Little Wall Catcher

li.jpg

Meet Li. She’s a local in Jinshanling, China, who stands at approximately 4’11 and motors around at 65 wearing an old, old red Nike hat, trousers, and her favourite pair of hand-me-up sneaks she inherited from her grandchild. She shuffled alongside our tour group on The Great Wall, fulfilling her duties as a Wall Catcher. She carried the doctor’s medical backpack that hung almost to her bum, offered a tiny, surprisingly strong hand to yank us up the steepest of steps, and yelled in her limited second language, “slow, slow!” and, “careful!” all day. Her laughter was a deep belly burst, the kind you’d only expect to escape from the throat of a large, middle-aged man named Bruce… or Hoyt. Her smile was a permanent fixture on her face the same as her nose, her physical state barely revealed a hint of her unmatched Great Wall mileage and the history in her eyes rivalled that of the Great Wonder itself.

At the end of our day’s climb, she suddenly turned and sprinted back toward the wall, shouting in her native tongue and waving her hands in the air like a mad woman. We all looked at each other in confusion as she disappeared, her hollers still lingering in the dust behind her. We stood and waited, unsure of her dilemma. When she finally came back down the hill, we saw in her right hand the source of her panic. She carried with her a plastic bag; one she had kept at her side the entire day, repeatedly counting its contents. Inside that bag were our empty bottles we would have tossed aside had she not asked to keep them all. The plastic stretched to its limits, threatening to tear with every bounce as she ran toward us, waving and smiling and pointing at the bag.

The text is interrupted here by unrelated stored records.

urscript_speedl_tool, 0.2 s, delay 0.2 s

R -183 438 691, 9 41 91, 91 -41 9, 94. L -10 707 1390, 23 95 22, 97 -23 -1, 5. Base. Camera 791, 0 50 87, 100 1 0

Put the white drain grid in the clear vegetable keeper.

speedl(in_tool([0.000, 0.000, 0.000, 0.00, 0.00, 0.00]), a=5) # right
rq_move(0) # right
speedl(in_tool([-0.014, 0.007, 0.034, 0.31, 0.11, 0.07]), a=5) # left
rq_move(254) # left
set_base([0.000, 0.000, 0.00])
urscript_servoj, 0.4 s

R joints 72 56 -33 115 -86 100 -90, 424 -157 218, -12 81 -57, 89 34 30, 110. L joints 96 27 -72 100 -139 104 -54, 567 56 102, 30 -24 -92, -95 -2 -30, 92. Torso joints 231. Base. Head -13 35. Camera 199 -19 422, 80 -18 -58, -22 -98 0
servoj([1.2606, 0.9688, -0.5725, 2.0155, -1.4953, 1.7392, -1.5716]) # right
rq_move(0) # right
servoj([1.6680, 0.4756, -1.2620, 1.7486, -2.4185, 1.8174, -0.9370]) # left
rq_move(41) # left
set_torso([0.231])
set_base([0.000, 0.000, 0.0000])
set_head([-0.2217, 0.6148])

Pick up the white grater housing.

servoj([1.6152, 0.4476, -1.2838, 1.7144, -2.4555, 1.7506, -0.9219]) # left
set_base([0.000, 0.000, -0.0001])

She laughed and shook her head at herself, did the old face-palm and breathed a sigh of relief that would’ve put out every candle on a 99-year-old’s birthday cake.

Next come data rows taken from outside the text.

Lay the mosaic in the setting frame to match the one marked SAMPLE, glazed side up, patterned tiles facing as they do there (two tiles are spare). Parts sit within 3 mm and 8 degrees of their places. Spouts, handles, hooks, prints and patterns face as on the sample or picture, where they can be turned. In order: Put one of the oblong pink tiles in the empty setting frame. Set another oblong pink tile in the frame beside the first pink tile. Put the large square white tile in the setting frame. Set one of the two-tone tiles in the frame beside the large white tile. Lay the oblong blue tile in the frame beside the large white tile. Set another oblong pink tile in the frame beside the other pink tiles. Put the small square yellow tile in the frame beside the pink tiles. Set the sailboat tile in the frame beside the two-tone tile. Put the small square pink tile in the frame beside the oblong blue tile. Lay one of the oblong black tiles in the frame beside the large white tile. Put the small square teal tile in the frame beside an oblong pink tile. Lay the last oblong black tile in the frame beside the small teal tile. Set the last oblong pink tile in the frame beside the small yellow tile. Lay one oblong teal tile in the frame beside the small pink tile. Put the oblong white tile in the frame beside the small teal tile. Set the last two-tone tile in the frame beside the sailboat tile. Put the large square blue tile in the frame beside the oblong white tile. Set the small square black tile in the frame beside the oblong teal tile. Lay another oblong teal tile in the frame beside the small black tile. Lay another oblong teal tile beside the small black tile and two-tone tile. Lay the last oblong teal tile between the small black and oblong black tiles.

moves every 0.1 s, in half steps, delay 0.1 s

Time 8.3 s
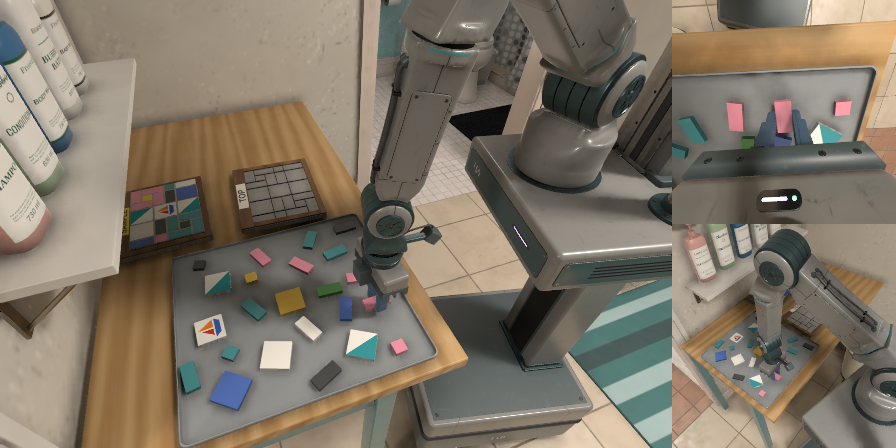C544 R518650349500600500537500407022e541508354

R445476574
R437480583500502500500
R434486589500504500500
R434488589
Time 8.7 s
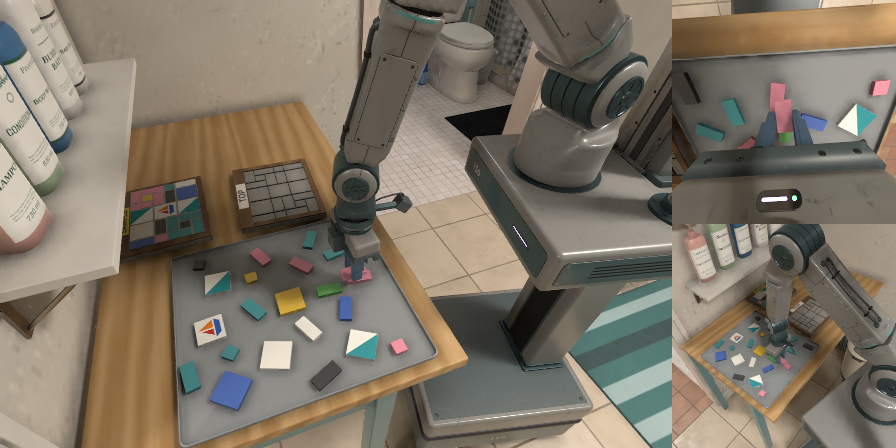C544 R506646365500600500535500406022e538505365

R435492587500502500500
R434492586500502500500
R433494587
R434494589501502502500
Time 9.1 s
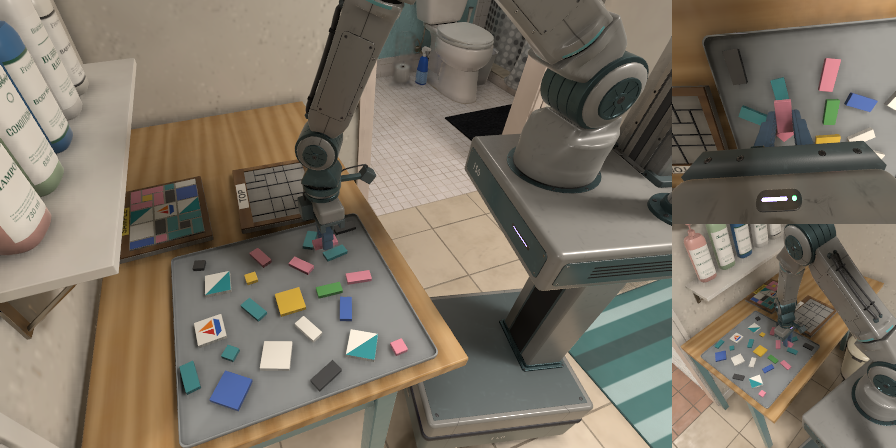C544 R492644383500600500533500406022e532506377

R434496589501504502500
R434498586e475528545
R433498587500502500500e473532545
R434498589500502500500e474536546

I thought of her today as I continued my never-ending job hunt and felt the wrinkles of worry on my forehead caused by unemployment. I imagine Little Li the Wall Catcher is somewhere collecting bottles and aiding Westerners on their climb, and I am here using advanced technology to apply for jobs I am qualified for because of an opportunity for higher education.

Perspective. One of our basic needs Maslow mighta missed.